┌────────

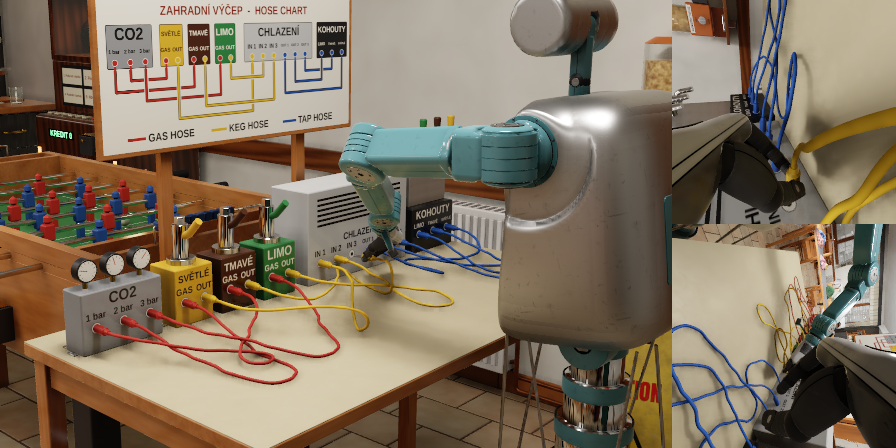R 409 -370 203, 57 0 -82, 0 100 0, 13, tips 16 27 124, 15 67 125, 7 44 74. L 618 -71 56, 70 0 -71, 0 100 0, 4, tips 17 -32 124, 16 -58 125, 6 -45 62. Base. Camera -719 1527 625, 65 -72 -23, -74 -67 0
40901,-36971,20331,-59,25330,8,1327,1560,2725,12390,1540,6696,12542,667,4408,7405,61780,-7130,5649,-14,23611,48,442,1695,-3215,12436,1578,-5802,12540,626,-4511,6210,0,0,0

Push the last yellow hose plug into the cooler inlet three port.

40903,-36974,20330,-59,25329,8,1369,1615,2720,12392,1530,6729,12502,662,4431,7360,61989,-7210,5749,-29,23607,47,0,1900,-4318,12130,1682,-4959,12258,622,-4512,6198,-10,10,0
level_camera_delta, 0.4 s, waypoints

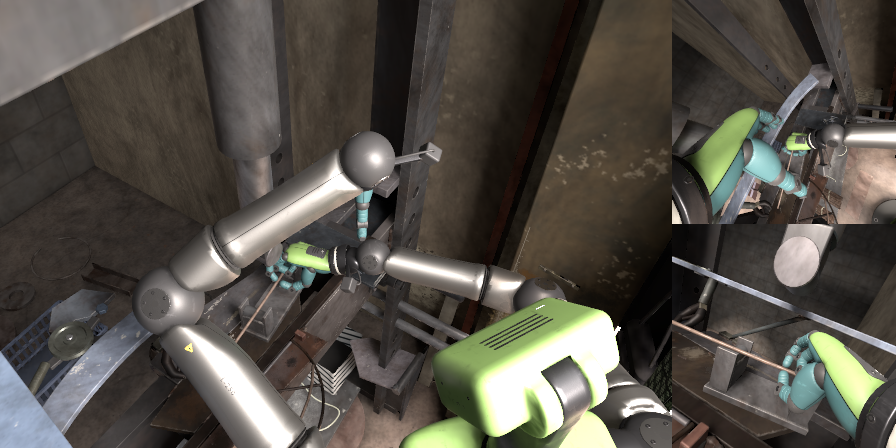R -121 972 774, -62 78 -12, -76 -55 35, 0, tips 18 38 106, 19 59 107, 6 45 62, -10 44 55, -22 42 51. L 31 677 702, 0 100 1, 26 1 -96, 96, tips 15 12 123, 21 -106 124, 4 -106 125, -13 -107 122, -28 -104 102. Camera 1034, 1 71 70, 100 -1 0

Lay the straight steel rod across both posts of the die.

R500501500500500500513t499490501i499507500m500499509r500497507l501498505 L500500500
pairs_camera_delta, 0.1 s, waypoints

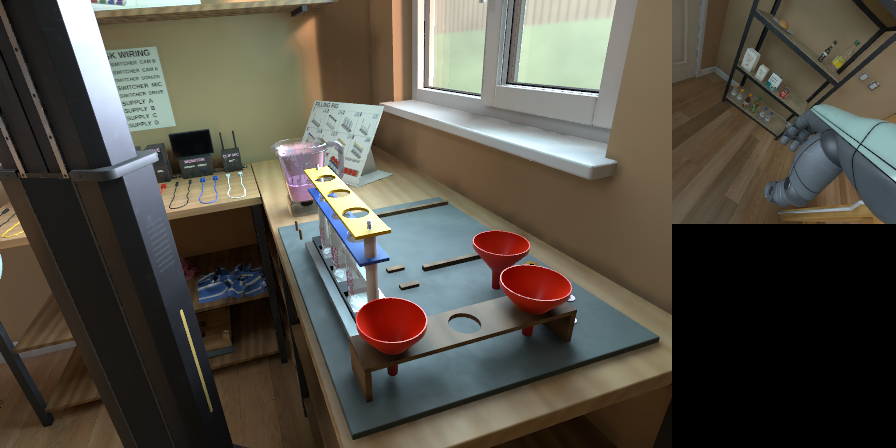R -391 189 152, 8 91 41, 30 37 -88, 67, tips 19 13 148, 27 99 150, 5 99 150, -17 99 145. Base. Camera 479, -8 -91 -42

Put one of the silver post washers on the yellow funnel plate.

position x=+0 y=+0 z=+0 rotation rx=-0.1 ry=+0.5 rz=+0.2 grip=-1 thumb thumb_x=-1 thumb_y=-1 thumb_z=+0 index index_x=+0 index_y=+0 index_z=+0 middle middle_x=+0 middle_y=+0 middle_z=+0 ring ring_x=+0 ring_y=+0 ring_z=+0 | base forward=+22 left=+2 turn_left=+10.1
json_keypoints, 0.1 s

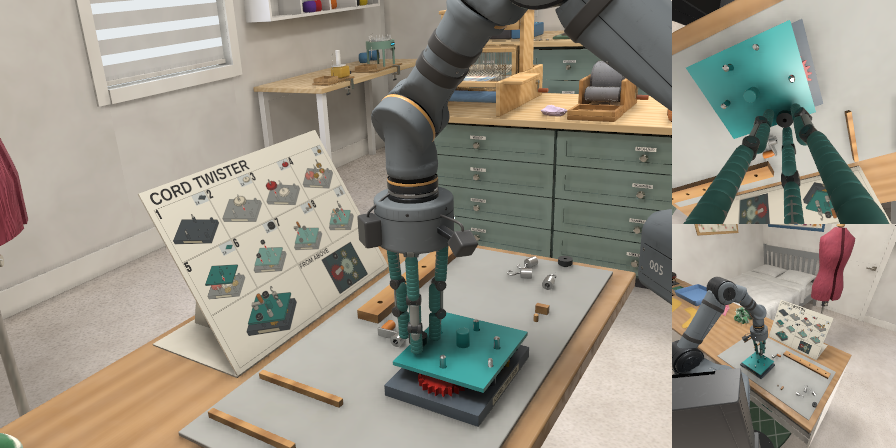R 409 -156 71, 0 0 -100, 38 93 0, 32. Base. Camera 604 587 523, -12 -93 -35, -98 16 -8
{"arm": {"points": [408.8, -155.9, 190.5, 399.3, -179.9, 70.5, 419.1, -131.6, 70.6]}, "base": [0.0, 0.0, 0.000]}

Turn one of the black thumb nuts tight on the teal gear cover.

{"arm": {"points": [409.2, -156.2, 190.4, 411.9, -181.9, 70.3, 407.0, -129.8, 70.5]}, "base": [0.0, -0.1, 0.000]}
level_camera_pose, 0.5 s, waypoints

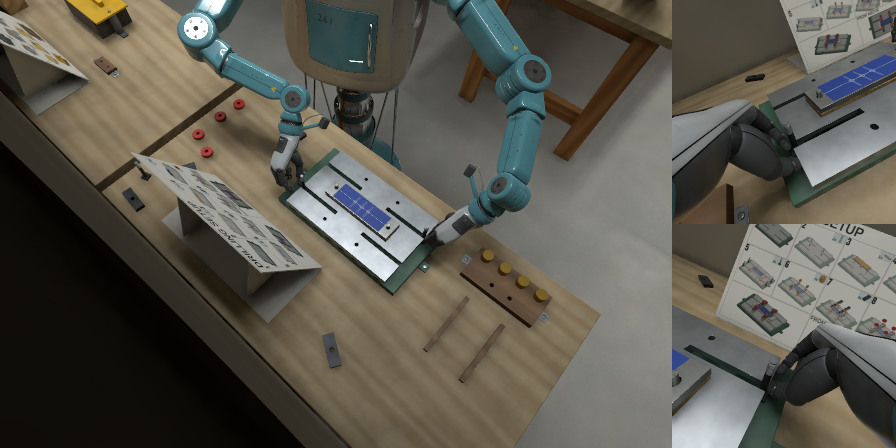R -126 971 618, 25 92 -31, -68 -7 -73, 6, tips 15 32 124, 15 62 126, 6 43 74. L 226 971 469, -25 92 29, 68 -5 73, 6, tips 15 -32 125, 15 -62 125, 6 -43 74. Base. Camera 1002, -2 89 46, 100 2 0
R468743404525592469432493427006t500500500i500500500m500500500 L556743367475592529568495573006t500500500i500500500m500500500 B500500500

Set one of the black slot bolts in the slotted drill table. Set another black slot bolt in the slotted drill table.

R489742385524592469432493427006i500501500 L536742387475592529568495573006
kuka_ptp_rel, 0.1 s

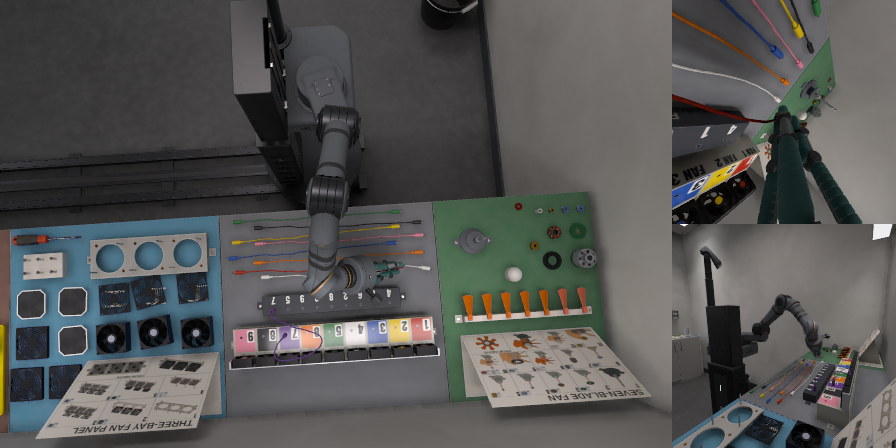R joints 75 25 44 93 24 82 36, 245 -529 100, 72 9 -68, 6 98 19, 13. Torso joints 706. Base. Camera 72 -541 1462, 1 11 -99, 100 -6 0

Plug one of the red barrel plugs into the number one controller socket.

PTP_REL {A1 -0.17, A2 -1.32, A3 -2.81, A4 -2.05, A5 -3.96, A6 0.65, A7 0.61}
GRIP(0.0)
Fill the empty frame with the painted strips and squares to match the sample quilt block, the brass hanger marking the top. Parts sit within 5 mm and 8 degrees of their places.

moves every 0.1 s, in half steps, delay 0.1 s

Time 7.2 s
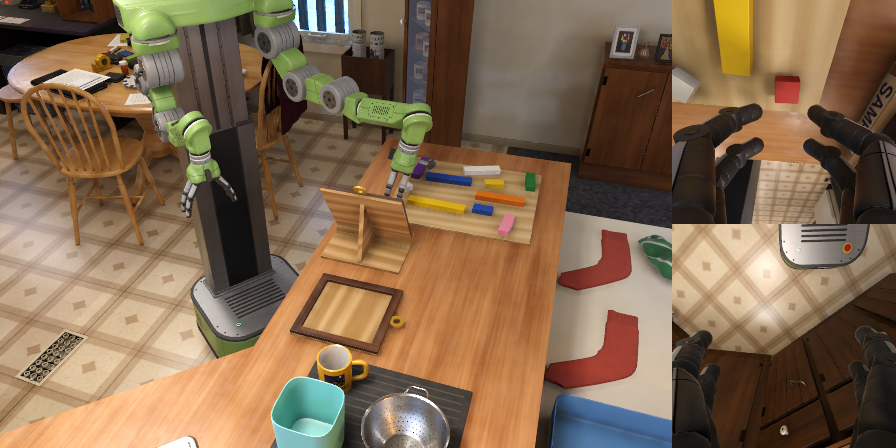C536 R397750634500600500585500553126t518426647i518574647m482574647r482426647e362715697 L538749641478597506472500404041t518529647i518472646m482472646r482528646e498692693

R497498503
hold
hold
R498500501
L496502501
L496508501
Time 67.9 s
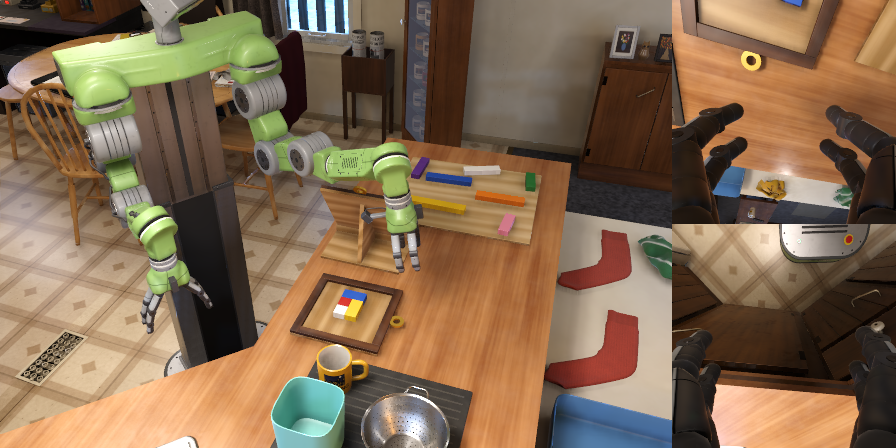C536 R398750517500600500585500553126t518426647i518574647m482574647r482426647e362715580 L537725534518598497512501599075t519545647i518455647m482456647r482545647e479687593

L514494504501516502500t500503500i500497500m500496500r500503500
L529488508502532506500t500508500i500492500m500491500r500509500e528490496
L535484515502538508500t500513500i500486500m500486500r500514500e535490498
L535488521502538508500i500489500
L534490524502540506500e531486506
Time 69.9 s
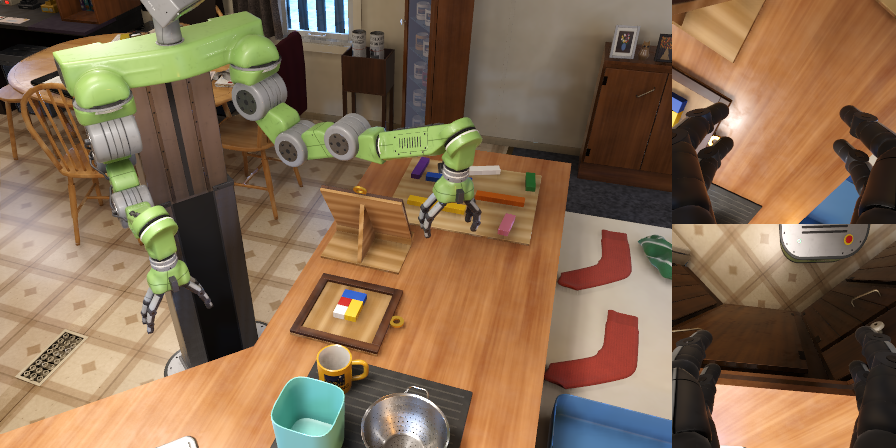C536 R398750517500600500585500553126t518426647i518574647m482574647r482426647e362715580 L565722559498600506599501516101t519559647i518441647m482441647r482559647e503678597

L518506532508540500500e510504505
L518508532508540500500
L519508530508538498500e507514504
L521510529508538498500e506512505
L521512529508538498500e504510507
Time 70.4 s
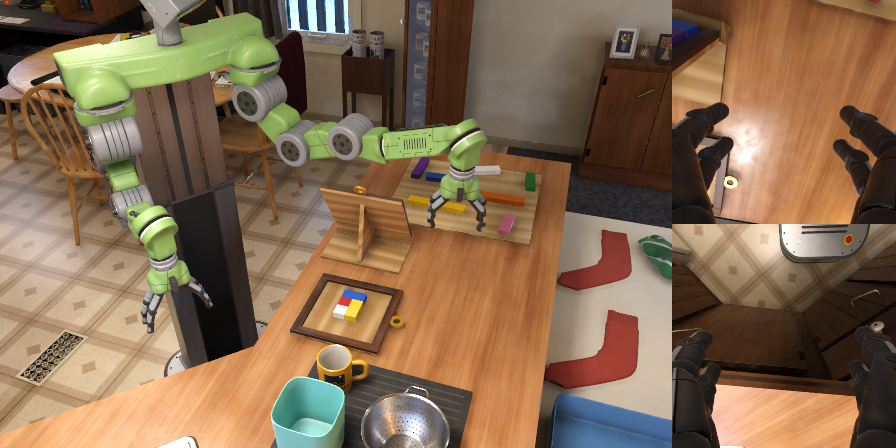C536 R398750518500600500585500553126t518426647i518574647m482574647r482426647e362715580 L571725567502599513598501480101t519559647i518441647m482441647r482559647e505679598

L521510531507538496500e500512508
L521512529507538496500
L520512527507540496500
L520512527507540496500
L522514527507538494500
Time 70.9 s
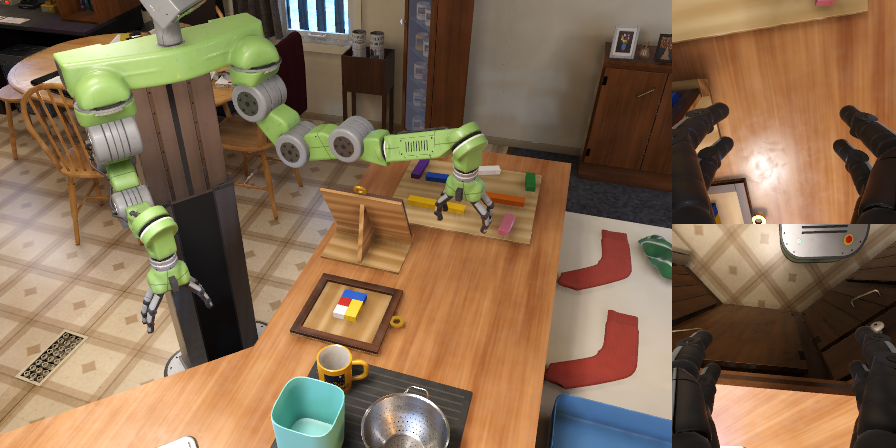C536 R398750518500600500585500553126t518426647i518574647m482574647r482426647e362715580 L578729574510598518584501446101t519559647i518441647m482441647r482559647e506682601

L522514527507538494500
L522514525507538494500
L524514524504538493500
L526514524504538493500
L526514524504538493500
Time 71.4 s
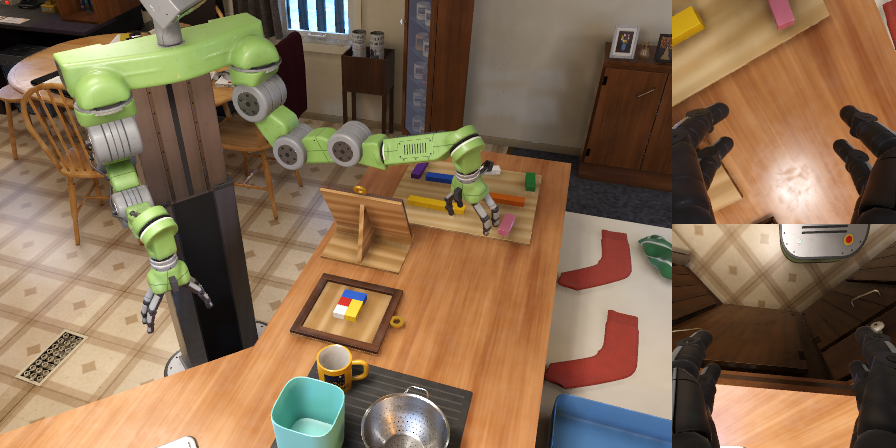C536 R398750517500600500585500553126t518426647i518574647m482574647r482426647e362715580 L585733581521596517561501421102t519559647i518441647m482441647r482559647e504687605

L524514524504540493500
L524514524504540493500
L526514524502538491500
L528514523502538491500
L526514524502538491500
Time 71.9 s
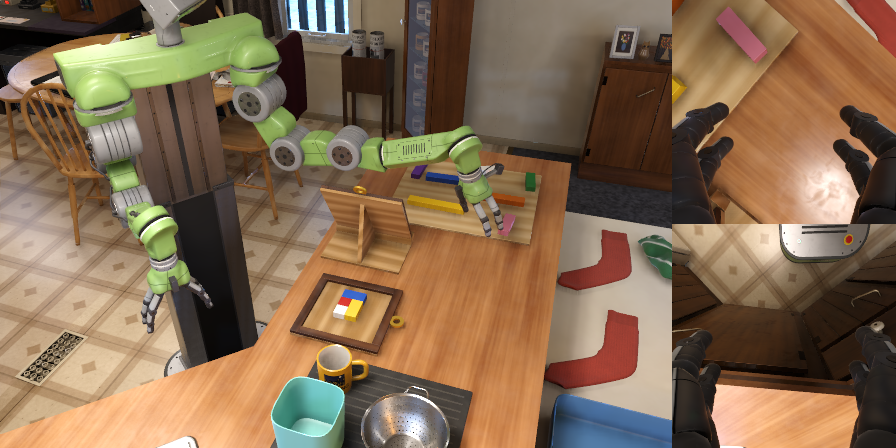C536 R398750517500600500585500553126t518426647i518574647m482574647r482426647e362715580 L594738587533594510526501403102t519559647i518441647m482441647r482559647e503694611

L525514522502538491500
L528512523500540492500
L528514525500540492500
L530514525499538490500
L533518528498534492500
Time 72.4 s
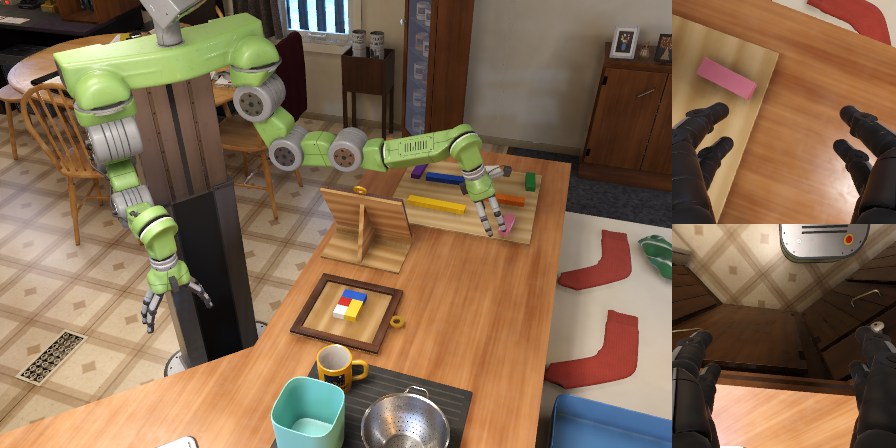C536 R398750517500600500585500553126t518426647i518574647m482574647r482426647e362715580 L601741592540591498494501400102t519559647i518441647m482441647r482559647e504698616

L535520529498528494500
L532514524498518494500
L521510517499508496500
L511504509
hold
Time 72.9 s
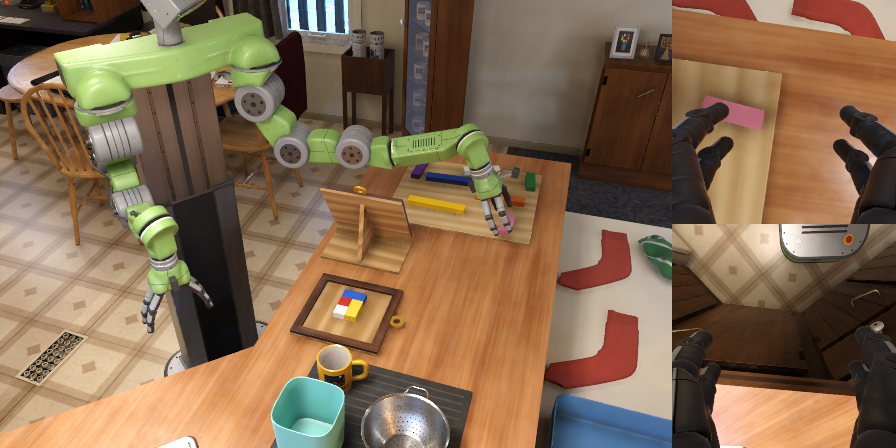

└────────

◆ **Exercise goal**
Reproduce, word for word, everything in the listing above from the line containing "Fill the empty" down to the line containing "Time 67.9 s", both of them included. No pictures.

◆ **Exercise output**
Fill the empty frame with the painted strips and squares to match the sample quilt block, the brass hanger marking the top. Parts sit within 5 mm and 8 degrees of their places.

moves every 0.1 s, in half steps, delay 0.1 s

Time 7.2 s
C536 R397750634500600500585500553126t518426647i518574647m482574647r482426647e362715697 L538749641478597506472500404041t518529647i518472646m482472646r482528646e498692693

R497498503
hold
hold
R498500501
L496502501
L496508501
Time 67.9 s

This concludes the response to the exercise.